We have one life. All of life is part of life. I believe in bringing everything you have, everything that makes you you, with you in your work. I believe your work is a big part of your mission on this earth.

It’s not like you keep your intutiton and emotions and creativity and subconscious at home, and just go to work with your brain. It doesn’t work, and it would be a huge mistake to try and do that.

I think “creative types” understand this instinctively.

That said, your “work”, your mission, may not be the thing that pays the bill. I love what Cedric over at Liming More is doing. It’s similar to The 4 Hour Work Week: Make your cash in as little time as possible, then spend your life doing interesting stuff. Your real work.

I also believe in checking your personal problems at the door. If you’ve had a fight with the girlfriend, you don’t bring that to work. You compartmentalize, as best as you can, channel your frustrated energy into excelling at work, and you attend to it later. But you do attend to it. You don’t suppress or forget.

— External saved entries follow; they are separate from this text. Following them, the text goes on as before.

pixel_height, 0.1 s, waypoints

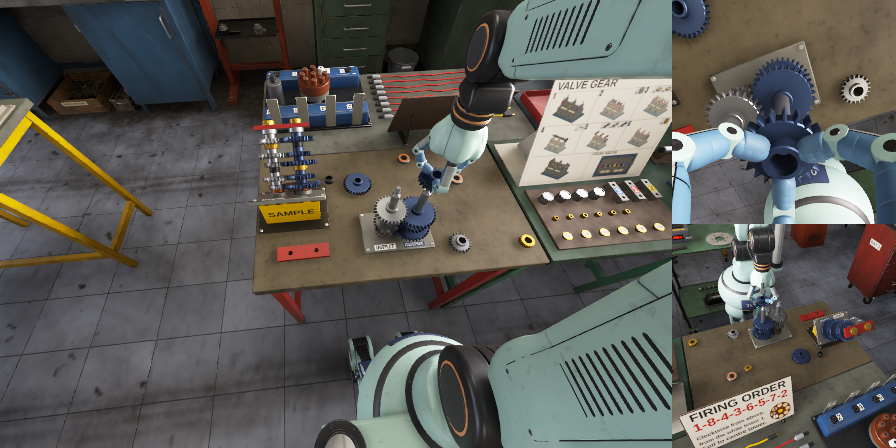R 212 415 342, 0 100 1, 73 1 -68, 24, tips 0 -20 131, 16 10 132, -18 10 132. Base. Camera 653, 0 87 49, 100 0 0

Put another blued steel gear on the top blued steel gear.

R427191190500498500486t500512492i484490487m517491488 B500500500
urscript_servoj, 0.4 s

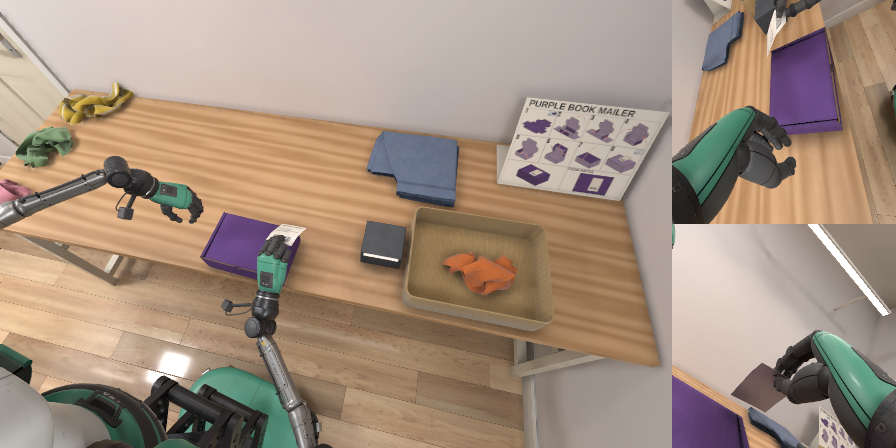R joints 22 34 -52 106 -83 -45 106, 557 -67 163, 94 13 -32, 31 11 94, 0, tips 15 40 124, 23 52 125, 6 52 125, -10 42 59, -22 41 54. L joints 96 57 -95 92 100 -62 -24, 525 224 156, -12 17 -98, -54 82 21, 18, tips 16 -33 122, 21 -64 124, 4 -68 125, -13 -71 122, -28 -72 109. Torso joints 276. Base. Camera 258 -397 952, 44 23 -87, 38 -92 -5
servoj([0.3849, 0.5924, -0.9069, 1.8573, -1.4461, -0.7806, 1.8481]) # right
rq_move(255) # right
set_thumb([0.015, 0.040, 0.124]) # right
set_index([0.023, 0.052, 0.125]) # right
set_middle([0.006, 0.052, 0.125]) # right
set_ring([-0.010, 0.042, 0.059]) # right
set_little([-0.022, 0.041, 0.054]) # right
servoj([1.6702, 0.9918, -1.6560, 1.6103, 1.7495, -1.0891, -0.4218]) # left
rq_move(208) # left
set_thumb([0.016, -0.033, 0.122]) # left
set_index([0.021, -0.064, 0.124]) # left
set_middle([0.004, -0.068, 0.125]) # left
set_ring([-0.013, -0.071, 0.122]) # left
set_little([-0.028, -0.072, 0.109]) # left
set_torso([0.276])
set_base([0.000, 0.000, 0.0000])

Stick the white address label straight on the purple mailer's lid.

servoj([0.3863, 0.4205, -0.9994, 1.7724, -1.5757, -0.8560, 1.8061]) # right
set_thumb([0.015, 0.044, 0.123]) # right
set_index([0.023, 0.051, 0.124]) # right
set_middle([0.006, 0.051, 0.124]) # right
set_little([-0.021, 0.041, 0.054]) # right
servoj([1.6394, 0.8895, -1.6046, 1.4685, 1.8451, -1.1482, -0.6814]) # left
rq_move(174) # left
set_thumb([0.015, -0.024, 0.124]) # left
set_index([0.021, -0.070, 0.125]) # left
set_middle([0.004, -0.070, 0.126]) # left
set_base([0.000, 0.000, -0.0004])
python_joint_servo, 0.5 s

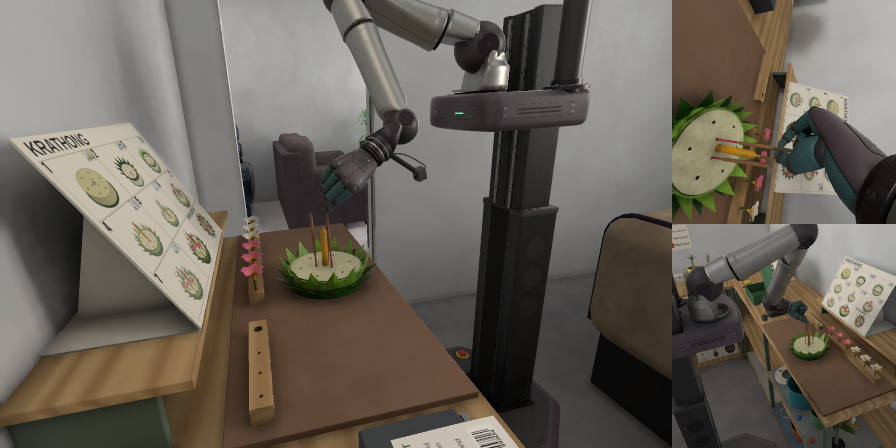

The inner work is the most important part. If we’re not doing our inner work, we’re subconsciously going to not only sabotage ourselves, but also contaminate and distort the work that we do in unhelpful ways.

And with this, you can’t just “positive talk” your way out of it. Putting ice cream on top of poop doesn’t make it any less poop. You have to do the work that it takes to clean out that stuff, and it’s not always fun. Above all, it requires that you’re willing to see yourself honestly, and that you’ll allow your ego to take a hit. Every time your ego shrinks it’s actually a good thing, even though it feels horrible. In the words of Steve Jobs: “It was awful tasting medicine, but I guess the patient needed it.”